Masses our beforehand created FAISS index
Initializes the Ollama LLM for native inference
Implements the question perform that:
- Searches for related code context
- Combines it with the person’s question
- Generates a response utilizing the native LLM

Step 3: Create the Interactive Assistant (interactive_assistant.py)

from retrieval_pipeline import query_pipeline
from colorama import Fore, Type, init

# Initialize colorama for terminal colour assist
init(autoreset=True)

def interactive_mode():
    print(f"{Fore.LIGHTBLUE_EX}Begin querying your RAG assistant. Kind 'exit' to stop.{Type.RESET_ALL}")
    whereas True:
        attempt:
            question = enter(f"{Fore.LIGHTGREEN_EX}Question: {Type.RESET_ALL}")

            if question.decrease() == "exit":
                print(f"{Fore.LIGHTBLUE_EX}Exiting... Goodbye!{Type.RESET_ALL}")
                break

            print(f"{Fore.LIGHTYELLOW_EX}Processing your question...{Type.RESET_ALL}")
            response = query_pipeline(question)
            print(f"{Fore.LIGHTCYAN_EX}Assistant Response: {Type.RESET_ALL}{response.generations[0][0].textual content}")
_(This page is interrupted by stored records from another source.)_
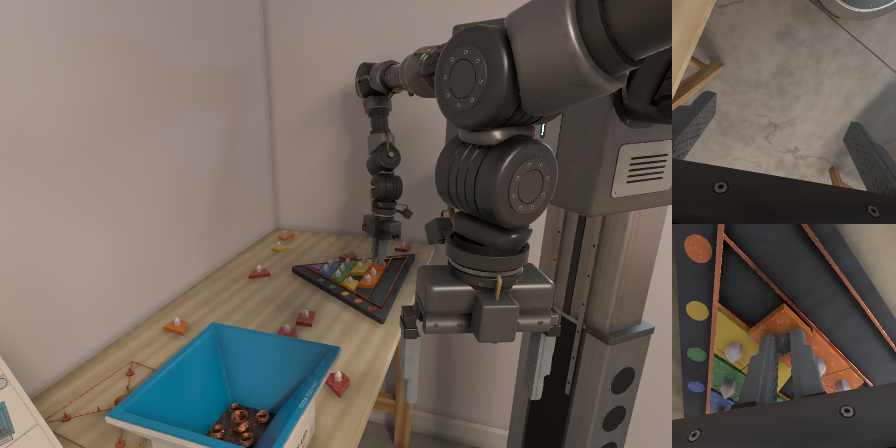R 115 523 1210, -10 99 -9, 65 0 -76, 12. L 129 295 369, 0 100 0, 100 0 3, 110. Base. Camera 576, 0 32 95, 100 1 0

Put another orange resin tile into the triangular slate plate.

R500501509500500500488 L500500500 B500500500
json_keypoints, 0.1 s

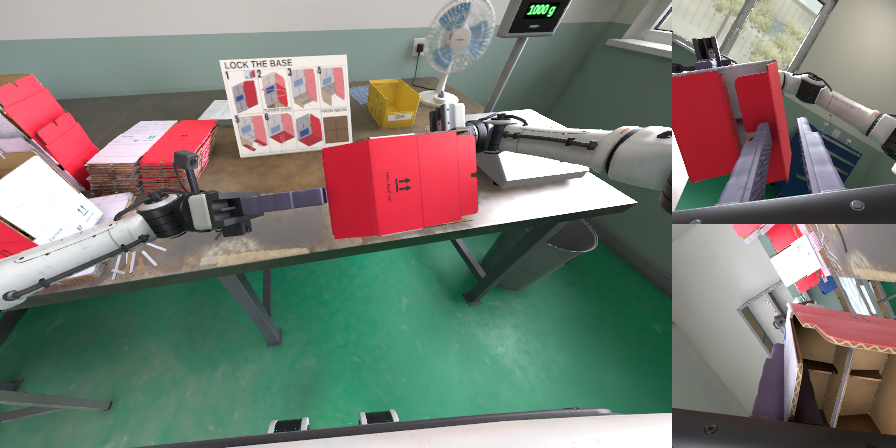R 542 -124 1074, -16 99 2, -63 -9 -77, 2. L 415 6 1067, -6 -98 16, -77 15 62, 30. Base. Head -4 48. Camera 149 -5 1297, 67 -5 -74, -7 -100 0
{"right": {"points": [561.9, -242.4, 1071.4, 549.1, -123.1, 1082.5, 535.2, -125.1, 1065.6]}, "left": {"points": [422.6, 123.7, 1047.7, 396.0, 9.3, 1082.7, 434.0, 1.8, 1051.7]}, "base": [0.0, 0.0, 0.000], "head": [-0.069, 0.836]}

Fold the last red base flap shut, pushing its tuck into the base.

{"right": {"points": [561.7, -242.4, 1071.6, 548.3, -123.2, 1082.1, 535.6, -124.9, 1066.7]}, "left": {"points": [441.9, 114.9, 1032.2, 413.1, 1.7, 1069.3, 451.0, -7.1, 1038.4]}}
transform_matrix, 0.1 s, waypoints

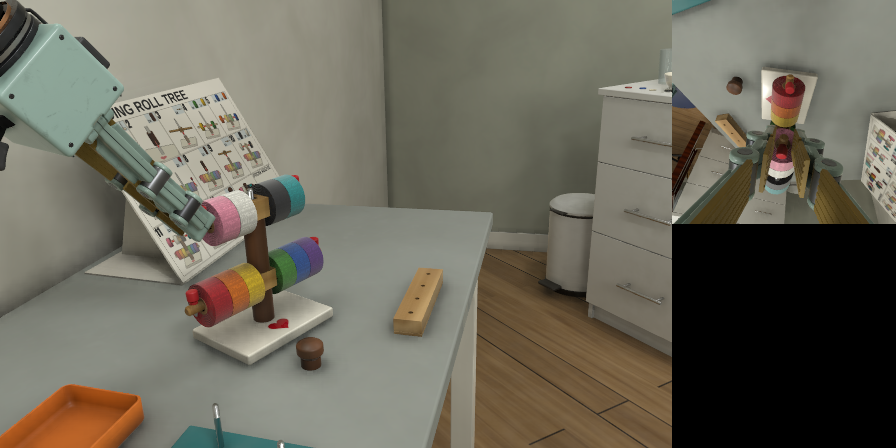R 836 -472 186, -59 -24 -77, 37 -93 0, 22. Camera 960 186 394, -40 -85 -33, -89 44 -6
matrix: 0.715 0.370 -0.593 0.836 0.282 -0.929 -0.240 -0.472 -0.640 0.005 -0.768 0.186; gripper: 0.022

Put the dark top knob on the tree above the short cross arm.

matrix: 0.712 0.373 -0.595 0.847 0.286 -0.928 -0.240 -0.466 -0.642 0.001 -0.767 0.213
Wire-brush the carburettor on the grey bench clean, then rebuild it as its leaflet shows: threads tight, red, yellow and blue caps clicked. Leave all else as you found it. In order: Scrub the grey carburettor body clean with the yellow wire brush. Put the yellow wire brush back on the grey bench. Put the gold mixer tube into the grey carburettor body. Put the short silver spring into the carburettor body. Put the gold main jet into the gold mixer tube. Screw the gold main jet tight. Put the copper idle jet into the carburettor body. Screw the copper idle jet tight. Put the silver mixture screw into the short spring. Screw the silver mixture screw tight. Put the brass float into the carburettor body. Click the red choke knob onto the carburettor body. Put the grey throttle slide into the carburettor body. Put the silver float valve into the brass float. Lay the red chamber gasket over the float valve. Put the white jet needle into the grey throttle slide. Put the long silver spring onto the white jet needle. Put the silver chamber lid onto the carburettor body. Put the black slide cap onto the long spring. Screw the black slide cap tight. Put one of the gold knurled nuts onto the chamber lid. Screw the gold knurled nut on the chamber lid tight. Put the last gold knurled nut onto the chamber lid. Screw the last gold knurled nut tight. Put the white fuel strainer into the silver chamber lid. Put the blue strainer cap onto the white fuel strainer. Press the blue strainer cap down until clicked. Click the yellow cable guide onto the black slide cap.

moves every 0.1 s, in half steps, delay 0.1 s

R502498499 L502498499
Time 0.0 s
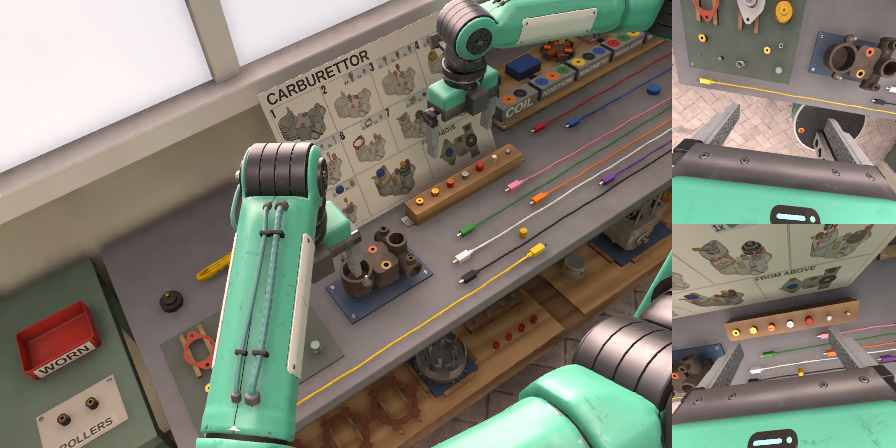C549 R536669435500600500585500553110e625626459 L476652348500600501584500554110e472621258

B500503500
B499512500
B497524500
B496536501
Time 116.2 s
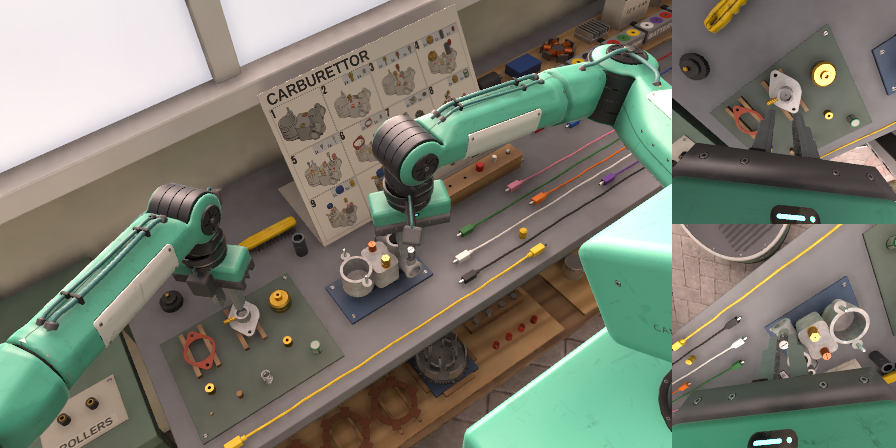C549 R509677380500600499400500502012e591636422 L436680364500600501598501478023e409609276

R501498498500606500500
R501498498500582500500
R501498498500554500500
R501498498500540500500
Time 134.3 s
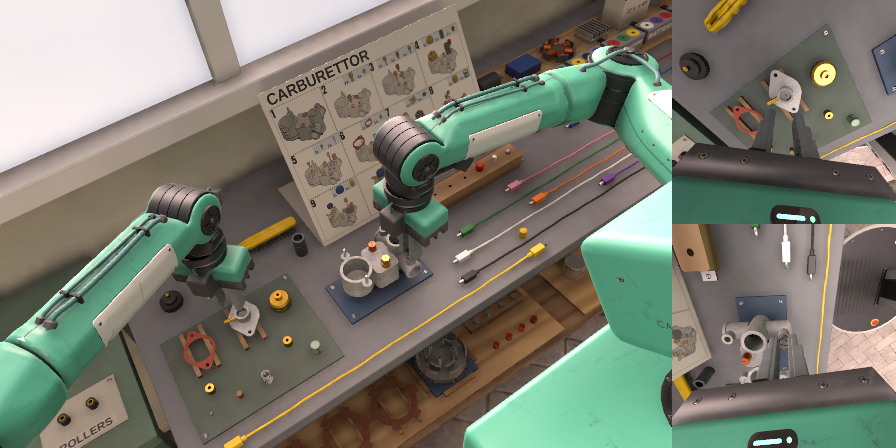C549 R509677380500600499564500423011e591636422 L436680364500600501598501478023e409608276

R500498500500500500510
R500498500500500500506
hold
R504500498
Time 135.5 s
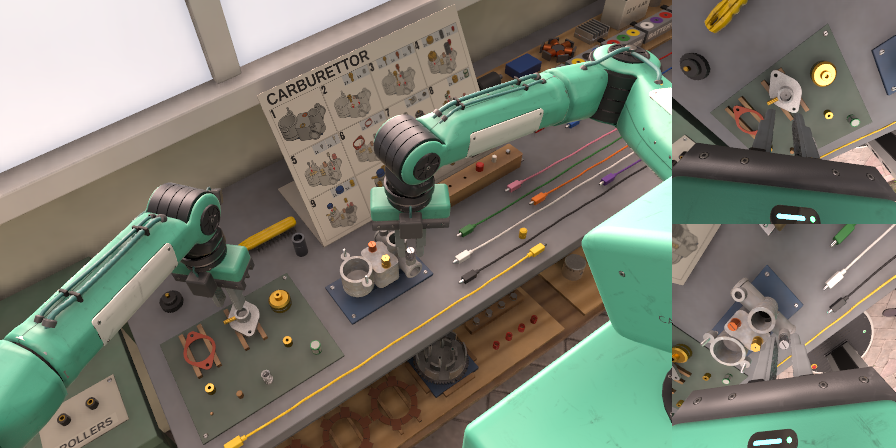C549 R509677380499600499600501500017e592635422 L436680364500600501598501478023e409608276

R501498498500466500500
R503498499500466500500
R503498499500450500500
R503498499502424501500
        besides Exception as e:
            print(f"{Fore.RED}Error in interactive mode: {e}{Type.RESET_ALL}")

The interactive assistant:

Creates a user-friendly interface for querying
Handles the interplay loop
Supplies coloured suggestions for several types of messages

Step 4: Create the Fundamental Script (principal.py)

from interactive_assistant import interactive_mode
from index_knowledge_base import create_index
from colorama import Fore, Type, init

# Initialize colorama for terminal colour assist
init(autoreset=True)

print(f"{Fore.LIGHTBLUE_EX}Initializing the RAG-powered Code Assistant...{Type.RESET_ALL}")

attempt:
    print(f"{Fore.LIGHTYELLOW_EX}Indexing the information base...{Type.RESET_ALL}")
    create_index()
    print(f"{Fore.LIGHTGREEN_EX}Information base listed efficiently!{Type.RESET_ALL}")
besides Exception as e:
    print(f"{Fore.RED}Error whereas indexing the information base: {e}{Type.RESET_ALL}")

attempt:
    print(f"{Fore.LIGHTYELLOW_EX}Beginning the interactive assistant...{Type.RESET_ALL}")
    interactive_mode()
besides Exception as e:
    print(f"{Fore.RED}Error in interactive assistant: {e}{Type.RESET_ALL}")

The principle script orchestrates all the course of:

Creates the information base index
Launches the interactive assistant
Handles any errors that may happen

Operating the Assistant

Ensure your Ollama server is operating:

Change the OpenAI API key in each index_knowledge_base.py and retrieval_pipeline.py along with your precise key

Run the assistant:

Now you can ask questions on your code! For instance:

“How does the calculator deal with division by zero?”
“What mathematical operations can be found?”
“Present me the implementation of multiplication”

Output:

Conclusion

Constructing a RAG-powered code assistant isn’t nearly making a device — it’s about taking possession of your workflow and making your growth course of not simply extra environment friendly however truly extra gratifying. Positive, there are many AI-powered instruments on the market, however this hands-on method helps you to construct one thing that’s actually yours — tailor-made to your actual wants and preferences.

Alongside the best way, you’ve picked up some fairly cool abilities: establishing a information base, indexing it with LangChain, and crafting a retrieval and era pipeline with Ollama. These are the constructing blocks of making clever, context-aware instruments that may make an actual distinction in how you’re employed.